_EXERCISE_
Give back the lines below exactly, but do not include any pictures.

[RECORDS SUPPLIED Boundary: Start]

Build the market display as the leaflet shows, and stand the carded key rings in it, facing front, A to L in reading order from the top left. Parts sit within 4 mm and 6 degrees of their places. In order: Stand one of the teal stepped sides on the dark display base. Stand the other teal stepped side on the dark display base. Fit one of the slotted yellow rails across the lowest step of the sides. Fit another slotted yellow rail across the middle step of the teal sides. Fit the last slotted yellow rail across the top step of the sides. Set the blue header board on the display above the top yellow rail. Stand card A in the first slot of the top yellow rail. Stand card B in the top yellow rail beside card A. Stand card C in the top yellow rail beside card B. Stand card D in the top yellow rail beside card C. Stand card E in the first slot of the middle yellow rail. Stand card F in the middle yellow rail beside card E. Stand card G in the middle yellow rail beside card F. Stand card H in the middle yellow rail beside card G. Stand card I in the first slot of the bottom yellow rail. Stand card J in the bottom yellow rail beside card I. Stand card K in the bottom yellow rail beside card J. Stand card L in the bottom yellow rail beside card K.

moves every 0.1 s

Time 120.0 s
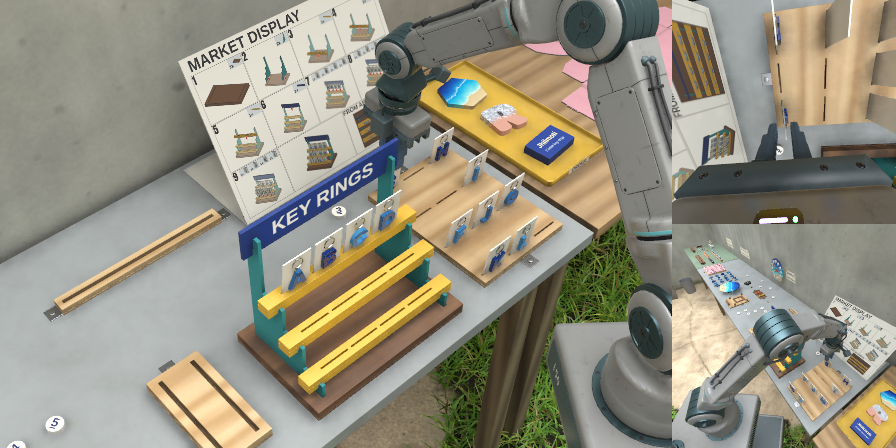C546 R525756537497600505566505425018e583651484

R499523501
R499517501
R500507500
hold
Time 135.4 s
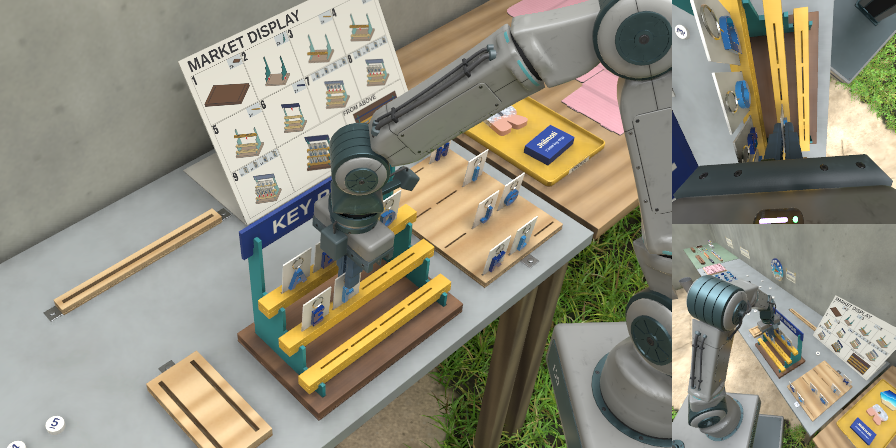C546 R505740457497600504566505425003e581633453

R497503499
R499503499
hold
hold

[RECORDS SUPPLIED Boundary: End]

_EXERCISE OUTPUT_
Build the market display as the leaflet shows, and stand the carded key rings in it, facing front, A to L in reading order from the top left. Parts sit within 4 mm and 6 degrees of their places. In order: Stand one of the teal stepped sides on the dark display base. Stand the other teal stepped side on the dark display base. Fit one of the slotted yellow rails across the lowest step of the sides. Fit another slotted yellow rail across the middle step of the teal sides. Fit the last slotted yellow rail across the top step of the sides. Set the blue header board on the display above the top yellow rail. Stand card A in the first slot of the top yellow rail. Stand card B in the top yellow rail beside card A. Stand card C in the top yellow rail beside card B. Stand card D in the top yellow rail beside card C. Stand card E in the first slot of the middle yellow rail. Stand card F in the middle yellow rail beside card E. Stand card G in the middle yellow rail beside card F. Stand card H in the middle yellow rail beside card G. Stand card I in the first slot of the bottom yellow rail. Stand card J in the bottom yellow rail beside card I. Stand card K in the bottom yellow rail beside card J. Stand card L in the bottom yellow rail beside card K.

moves every 0.1 s

Time 120.0 s
C546 R525756537497600505566505425018e583651484

R499523501
R499517501
R500507500
hold
Time 135.4 s
C546 R505740457497600504566505425003e581633453

R497503499
R499503499
hold
hold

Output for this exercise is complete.